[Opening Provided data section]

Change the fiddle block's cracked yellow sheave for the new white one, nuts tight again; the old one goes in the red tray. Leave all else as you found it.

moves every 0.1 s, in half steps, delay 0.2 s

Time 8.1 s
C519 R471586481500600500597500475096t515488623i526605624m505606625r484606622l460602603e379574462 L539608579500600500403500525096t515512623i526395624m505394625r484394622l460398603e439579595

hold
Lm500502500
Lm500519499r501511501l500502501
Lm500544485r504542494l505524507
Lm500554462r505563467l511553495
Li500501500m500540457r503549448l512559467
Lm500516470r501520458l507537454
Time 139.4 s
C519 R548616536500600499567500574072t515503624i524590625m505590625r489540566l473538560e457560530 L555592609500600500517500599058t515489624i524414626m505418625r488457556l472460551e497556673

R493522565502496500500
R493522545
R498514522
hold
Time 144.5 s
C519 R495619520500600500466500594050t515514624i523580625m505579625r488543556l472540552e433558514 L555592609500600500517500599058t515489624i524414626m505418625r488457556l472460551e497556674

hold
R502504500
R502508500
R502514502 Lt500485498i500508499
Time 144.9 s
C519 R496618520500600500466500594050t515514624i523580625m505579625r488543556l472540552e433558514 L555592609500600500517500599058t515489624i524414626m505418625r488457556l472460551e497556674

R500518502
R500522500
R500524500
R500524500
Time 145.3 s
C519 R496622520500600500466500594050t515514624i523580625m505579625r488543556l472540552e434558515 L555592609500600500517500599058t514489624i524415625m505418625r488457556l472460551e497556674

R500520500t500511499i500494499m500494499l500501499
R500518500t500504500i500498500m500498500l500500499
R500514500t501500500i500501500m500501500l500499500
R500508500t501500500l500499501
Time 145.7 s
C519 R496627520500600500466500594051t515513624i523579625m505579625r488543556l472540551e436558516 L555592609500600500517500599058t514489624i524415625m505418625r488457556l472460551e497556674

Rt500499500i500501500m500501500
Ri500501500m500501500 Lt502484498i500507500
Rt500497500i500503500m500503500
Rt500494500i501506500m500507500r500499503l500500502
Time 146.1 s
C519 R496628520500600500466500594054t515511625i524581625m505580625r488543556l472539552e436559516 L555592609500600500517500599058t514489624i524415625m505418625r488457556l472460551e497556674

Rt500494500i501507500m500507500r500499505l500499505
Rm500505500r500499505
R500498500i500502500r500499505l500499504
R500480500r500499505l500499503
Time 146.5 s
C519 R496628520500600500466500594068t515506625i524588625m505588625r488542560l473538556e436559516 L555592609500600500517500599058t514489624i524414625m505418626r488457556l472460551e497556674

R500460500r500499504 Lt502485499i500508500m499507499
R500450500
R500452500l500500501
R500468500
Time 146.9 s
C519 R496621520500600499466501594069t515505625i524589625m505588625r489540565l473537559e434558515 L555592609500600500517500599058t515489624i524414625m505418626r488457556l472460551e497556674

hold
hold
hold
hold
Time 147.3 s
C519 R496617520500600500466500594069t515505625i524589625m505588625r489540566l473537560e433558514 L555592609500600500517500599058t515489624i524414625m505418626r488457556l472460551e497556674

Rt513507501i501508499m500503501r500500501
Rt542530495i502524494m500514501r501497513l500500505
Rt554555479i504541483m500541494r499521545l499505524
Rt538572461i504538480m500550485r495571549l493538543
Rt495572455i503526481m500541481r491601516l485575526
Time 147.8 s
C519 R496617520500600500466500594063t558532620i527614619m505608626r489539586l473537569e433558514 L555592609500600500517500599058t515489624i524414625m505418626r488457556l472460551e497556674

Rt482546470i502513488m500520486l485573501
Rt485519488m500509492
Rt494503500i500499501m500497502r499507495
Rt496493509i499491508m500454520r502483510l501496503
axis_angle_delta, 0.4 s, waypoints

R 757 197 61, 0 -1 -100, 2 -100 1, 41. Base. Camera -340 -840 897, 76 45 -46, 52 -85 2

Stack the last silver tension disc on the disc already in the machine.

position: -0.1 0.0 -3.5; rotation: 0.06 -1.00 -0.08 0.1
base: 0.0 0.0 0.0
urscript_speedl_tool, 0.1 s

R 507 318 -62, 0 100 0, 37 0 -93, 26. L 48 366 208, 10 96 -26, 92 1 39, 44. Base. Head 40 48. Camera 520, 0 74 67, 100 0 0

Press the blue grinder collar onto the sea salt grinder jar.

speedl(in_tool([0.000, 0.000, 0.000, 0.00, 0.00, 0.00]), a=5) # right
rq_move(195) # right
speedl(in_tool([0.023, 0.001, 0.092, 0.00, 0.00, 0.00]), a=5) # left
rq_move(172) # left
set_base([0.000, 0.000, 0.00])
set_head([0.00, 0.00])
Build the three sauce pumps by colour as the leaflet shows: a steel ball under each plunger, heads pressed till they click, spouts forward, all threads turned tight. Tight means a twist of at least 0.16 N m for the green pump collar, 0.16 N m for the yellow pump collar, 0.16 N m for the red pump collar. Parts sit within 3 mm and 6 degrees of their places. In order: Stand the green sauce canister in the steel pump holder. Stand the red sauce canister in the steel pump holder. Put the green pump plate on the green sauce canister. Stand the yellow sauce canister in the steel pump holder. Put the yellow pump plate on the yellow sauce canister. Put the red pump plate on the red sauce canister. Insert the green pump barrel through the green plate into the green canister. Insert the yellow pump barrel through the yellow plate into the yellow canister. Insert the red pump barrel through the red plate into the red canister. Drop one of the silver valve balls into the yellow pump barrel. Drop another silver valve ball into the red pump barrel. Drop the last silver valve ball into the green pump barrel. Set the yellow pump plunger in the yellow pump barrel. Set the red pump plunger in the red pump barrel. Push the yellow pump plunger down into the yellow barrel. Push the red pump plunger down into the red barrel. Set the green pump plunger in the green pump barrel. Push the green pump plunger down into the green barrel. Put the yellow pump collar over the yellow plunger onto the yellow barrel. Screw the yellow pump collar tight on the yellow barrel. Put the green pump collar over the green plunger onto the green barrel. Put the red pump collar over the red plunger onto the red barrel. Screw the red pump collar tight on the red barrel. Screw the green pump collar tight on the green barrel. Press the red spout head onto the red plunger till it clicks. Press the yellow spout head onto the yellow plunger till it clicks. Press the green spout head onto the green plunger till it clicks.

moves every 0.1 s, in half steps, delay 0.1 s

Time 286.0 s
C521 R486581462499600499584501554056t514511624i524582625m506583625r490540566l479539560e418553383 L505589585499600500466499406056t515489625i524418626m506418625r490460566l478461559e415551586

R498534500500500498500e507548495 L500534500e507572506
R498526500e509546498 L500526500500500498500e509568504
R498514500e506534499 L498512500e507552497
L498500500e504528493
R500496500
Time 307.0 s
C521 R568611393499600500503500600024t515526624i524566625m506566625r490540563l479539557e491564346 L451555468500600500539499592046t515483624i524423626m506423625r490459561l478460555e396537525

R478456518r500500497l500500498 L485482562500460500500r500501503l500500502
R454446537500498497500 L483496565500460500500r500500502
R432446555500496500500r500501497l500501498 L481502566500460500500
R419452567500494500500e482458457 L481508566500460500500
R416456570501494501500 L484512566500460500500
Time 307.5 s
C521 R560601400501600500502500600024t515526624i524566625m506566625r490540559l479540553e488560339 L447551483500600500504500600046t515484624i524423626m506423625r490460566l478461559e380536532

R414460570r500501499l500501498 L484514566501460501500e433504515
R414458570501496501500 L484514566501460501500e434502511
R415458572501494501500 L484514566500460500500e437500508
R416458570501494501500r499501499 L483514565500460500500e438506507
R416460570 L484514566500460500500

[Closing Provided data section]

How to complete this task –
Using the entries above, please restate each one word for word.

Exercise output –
Change the fiddle block's cracked yellow sheave for the new white one, nuts tight again; the old one goes in the red tray. Leave all else as you found it.

moves every 0.1 s, in half steps, delay 0.2 s

Time 8.1 s
C519 R471586481500600500597500475096t515488623i526605624m505606625r484606622l460602603e379574462 L539608579500600500403500525096t515512623i526395624m505394625r484394622l460398603e439579595

hold
Lm500502500
Lm500519499r501511501l500502501
Lm500544485r504542494l505524507
Lm500554462r505563467l511553495
Li500501500m500540457r503549448l512559467
Lm500516470r501520458l507537454
Time 139.4 s
C519 R548616536500600499567500574072t515503624i524590625m505590625r489540566l473538560e457560530 L555592609500600500517500599058t515489624i524414626m505418625r488457556l472460551e497556673

R493522565502496500500
R493522545
R498514522
hold
Time 144.5 s
C519 R495619520500600500466500594050t515514624i523580625m505579625r488543556l472540552e433558514 L555592609500600500517500599058t515489624i524414626m505418625r488457556l472460551e497556674

hold
R502504500
R502508500
R502514502 Lt500485498i500508499
Time 144.9 s
C519 R496618520500600500466500594050t515514624i523580625m505579625r488543556l472540552e433558514 L555592609500600500517500599058t515489624i524414626m505418625r488457556l472460551e497556674

R500518502
R500522500
R500524500
R500524500
Time 145.3 s
C519 R496622520500600500466500594050t515514624i523580625m505579625r488543556l472540552e434558515 L555592609500600500517500599058t514489624i524415625m505418625r488457556l472460551e497556674

R500520500t500511499i500494499m500494499l500501499
R500518500t500504500i500498500m500498500l500500499
R500514500t501500500i500501500m500501500l500499500
R500508500t501500500l500499501
Time 145.7 s
C519 R496627520500600500466500594051t515513624i523579625m505579625r488543556l472540551e436558516 L555592609500600500517500599058t514489624i524415625m505418625r488457556l472460551e497556674

Rt500499500i500501500m500501500
Ri500501500m500501500 Lt502484498i500507500
Rt500497500i500503500m500503500
Rt500494500i501506500m500507500r500499503l500500502
Time 146.1 s
C519 R496628520500600500466500594054t515511625i524581625m505580625r488543556l472539552e436559516 L555592609500600500517500599058t514489624i524415625m505418625r488457556l472460551e497556674

Rt500494500i501507500m500507500r500499505l500499505
Rm500505500r500499505
R500498500i500502500r500499505l500499504
R500480500r500499505l500499503
Time 146.5 s
C519 R496628520500600500466500594068t515506625i524588625m505588625r488542560l473538556e436559516 L555592609500600500517500599058t514489624i524414625m505418626r488457556l472460551e497556674

R500460500r500499504 Lt502485499i500508500m499507499
R500450500
R500452500l500500501
R500468500
Time 146.9 s
C519 R496621520500600499466501594069t515505625i524589625m505588625r489540565l473537559e434558515 L555592609500600500517500599058t515489624i524414625m505418626r488457556l472460551e497556674

hold
hold
hold
hold
Time 147.3 s
C519 R496617520500600500466500594069t515505625i524589625m505588625r489540566l473537560e433558514 L555592609500600500517500599058t515489624i524414625m505418626r488457556l472460551e497556674

Rt513507501i501508499m500503501r500500501
Rt542530495i502524494m500514501r501497513l500500505
Rt554555479i504541483m500541494r499521545l499505524
Rt538572461i504538480m500550485r495571549l493538543
Rt495572455i503526481m500541481r491601516l485575526
Time 147.8 s
C519 R496617520500600500466500594063t558532620i527614619m505608626r489539586l473537569e433558514 L555592609500600500517500599058t515489624i524414625m505418626r488457556l472460551e497556674

Rt482546470i502513488m500520486l485573501
Rt485519488m500509492
Rt494503500i500499501m500497502r499507495
Rt496493509i499491508m500454520r502483510l501496503
axis_angle_delta, 0.4 s, waypoints

R 757 197 61, 0 -1 -100, 2 -100 1, 41. Base. Camera -340 -840 897, 76 45 -46, 52 -85 2

Stack the last silver tension disc on the disc already in the machine.

position: -0.1 0.0 -3.5; rotation: 0.06 -1.00 -0.08 0.1
base: 0.0 0.0 0.0
urscript_speedl_tool, 0.1 s

R 507 318 -62, 0 100 0, 37 0 -93, 26. L 48 366 208, 10 96 -26, 92 1 39, 44. Base. Head 40 48. Camera 520, 0 74 67, 100 0 0

Press the blue grinder collar onto the sea salt grinder jar.

speedl(in_tool([0.000, 0.000, 0.000, 0.00, 0.00, 0.00]), a=5) # right
rq_move(195) # right
speedl(in_tool([0.023, 0.001, 0.092, 0.00, 0.00, 0.00]), a=5) # left
rq_move(172) # left
set_base([0.000, 0.000, 0.00])
set_head([0.00, 0.00])
Build the three sauce pumps by colour as the leaflet shows: a steel ball under each plunger, heads pressed till they click, spouts forward, all threads turned tight. Tight means a twist of at least 0.16 N m for the green pump collar, 0.16 N m for the yellow pump collar, 0.16 N m for the red pump collar. Parts sit within 3 mm and 6 degrees of their places. In order: Stand the green sauce canister in the steel pump holder. Stand the red sauce canister in the steel pump holder. Put the green pump plate on the green sauce canister. Stand the yellow sauce canister in the steel pump holder. Put the yellow pump plate on the yellow sauce canister. Put the red pump plate on the red sauce canister. Insert the green pump barrel through the green plate into the green canister. Insert the yellow pump barrel through the yellow plate into the yellow canister. Insert the red pump barrel through the red plate into the red canister. Drop one of the silver valve balls into the yellow pump barrel. Drop another silver valve ball into the red pump barrel. Drop the last silver valve ball into the green pump barrel. Set the yellow pump plunger in the yellow pump barrel. Set the red pump plunger in the red pump barrel. Push the yellow pump plunger down into the yellow barrel. Push the red pump plunger down into the red barrel. Set the green pump plunger in the green pump barrel. Push the green pump plunger down into the green barrel. Put the yellow pump collar over the yellow plunger onto the yellow barrel. Screw the yellow pump collar tight on the yellow barrel. Put the green pump collar over the green plunger onto the green barrel. Put the red pump collar over the red plunger onto the red barrel. Screw the red pump collar tight on the red barrel. Screw the green pump collar tight on the green barrel. Press the red spout head onto the red plunger till it clicks. Press the yellow spout head onto the yellow plunger till it clicks. Press the green spout head onto the green plunger till it clicks.

moves every 0.1 s, in half steps, delay 0.1 s

Time 286.0 s
C521 R486581462499600499584501554056t514511624i524582625m506583625r490540566l479539560e418553383 L505589585499600500466499406056t515489625i524418626m506418625r490460566l478461559e415551586

R498534500500500498500e507548495 L500534500e507572506
R498526500e509546498 L500526500500500498500e509568504
R498514500e506534499 L498512500e507552497
L498500500e504528493
R500496500
Time 307.0 s
C521 R568611393499600500503500600024t515526624i524566625m506566625r490540563l479539557e491564346 L451555468500600500539499592046t515483624i524423626m506423625r490459561l478460555e396537525

R478456518r500500497l500500498 L485482562500460500500r500501503l500500502
R454446537500498497500 L483496565500460500500r500500502
R432446555500496500500r500501497l500501498 L481502566500460500500
R419452567500494500500e482458457 L481508566500460500500
R416456570501494501500 L484512566500460500500
Time 307.5 s
C521 R560601400501600500502500600024t515526624i524566625m506566625r490540559l479540553e488560339 L447551483500600500504500600046t515484624i524423626m506423625r490460566l478461559e380536532

R414460570r500501499l500501498 L484514566501460501500e433504515
R414458570501496501500 L484514566501460501500e434502511
R415458572501494501500 L484514566500460500500e437500508
R416458570501494501500r499501499 L483514565500460500500e438506507
R416460570 L484514566500460500500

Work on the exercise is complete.